What this means for viewers
The gap data has real consequences for cord-cutters. A subscriber who signs up for Netflix to watch a specific show may wait 2.5 years for the next season. During that wait, they may cancel. The platform loses a subscriber. Then it spends money on marketing to win them back. That churn costs the industry billions annually. Reddit users in the r/cordcutters thread now recommend checking release schedules before committing to a platform. Advice: subscribe to Apple TV+ or Hulu if you want rapid returns. Avoid Netflix and Disney+ for time-sensitive series unless you are willing to wait.
A secondary effect: the gap influences which shows get cultural momentum. A 12-month gap keeps a show in the conversation. A 30-month gap forces reboots of marketing campaigns. (Viewers forget plotlines. They need recaps.) This dynamic pushes platforms toward a new strategy: treating streaming like cable. Weekly drops. Limited series. Planned multi-year arcs.
The cultural shift
The 21-month average is not an anomaly. It signals a maturation of the streaming industry. The era of box-set binges and instant season renewals is over. In its place, a slower, more deliberate cycle emerges. Apple TV+ and Hulu demonstrate that speed is possible when production volume is controlled. Netflix and Disney+ show that scale and speed rarely coexist. The Reddit thread captures a moment of audience frustration and pragmatism. Viewers are learning to navigate the new pacing.

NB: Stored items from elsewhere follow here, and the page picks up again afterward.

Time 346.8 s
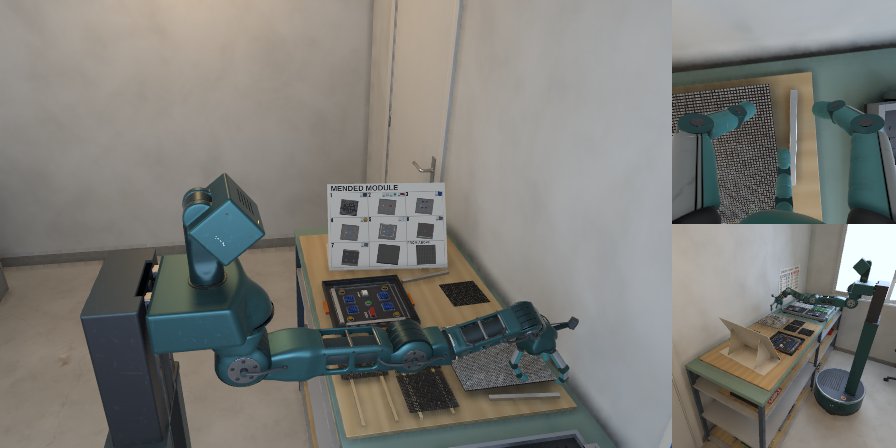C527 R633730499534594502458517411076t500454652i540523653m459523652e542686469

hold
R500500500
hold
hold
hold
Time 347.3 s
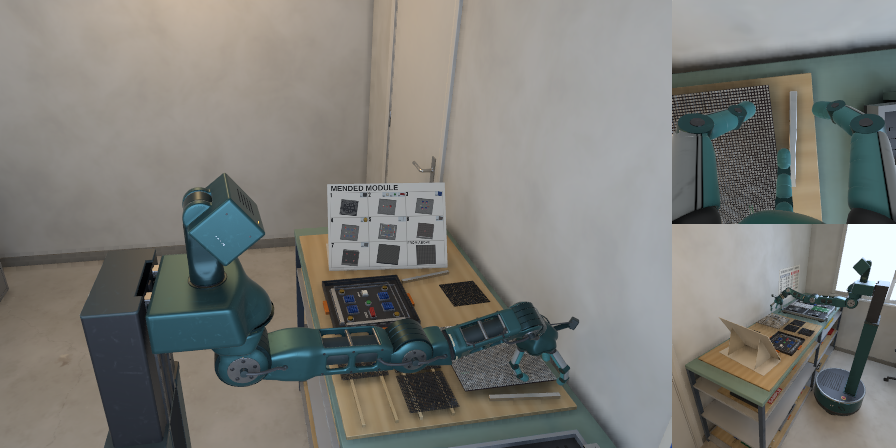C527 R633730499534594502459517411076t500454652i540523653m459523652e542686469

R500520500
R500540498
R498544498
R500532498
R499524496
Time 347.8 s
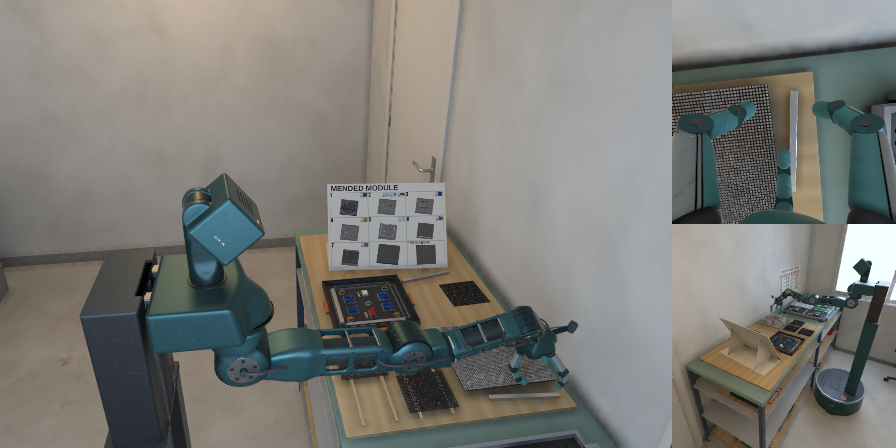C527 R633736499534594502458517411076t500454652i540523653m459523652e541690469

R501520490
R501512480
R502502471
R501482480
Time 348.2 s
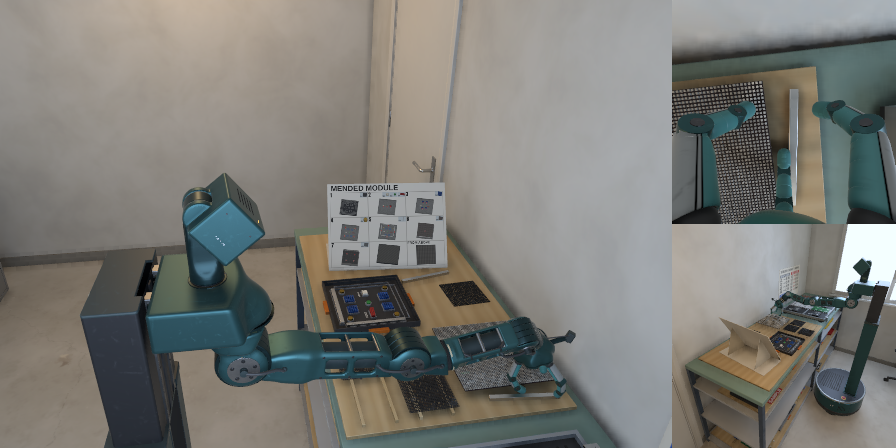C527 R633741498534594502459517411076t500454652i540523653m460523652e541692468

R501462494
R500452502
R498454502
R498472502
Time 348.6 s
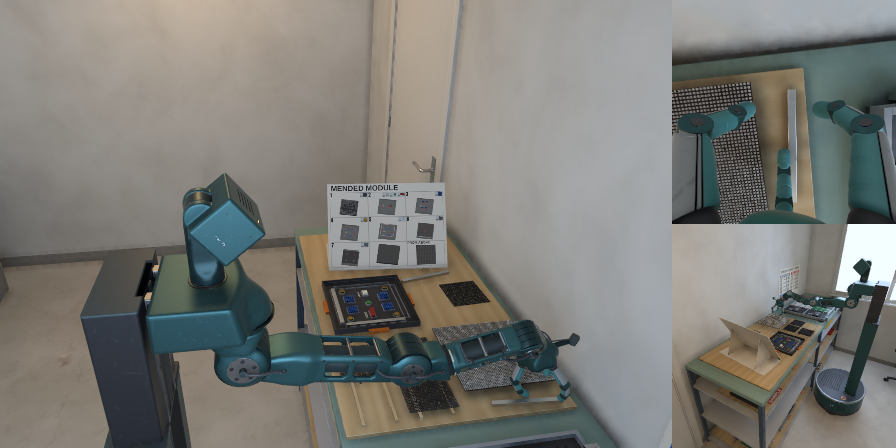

Streaming platforms once sold the dream of unlimited, immediate content. The reality is different. Shows take time. Gaps are structural. The question is not whether a gap exists, but which platform minimizes the pain. Based on years of user data and production reports, the answer is clear: Apple TV+ and Hulu lead. Netflix and Disney+ lag. The rest of the industry is somewhere in between.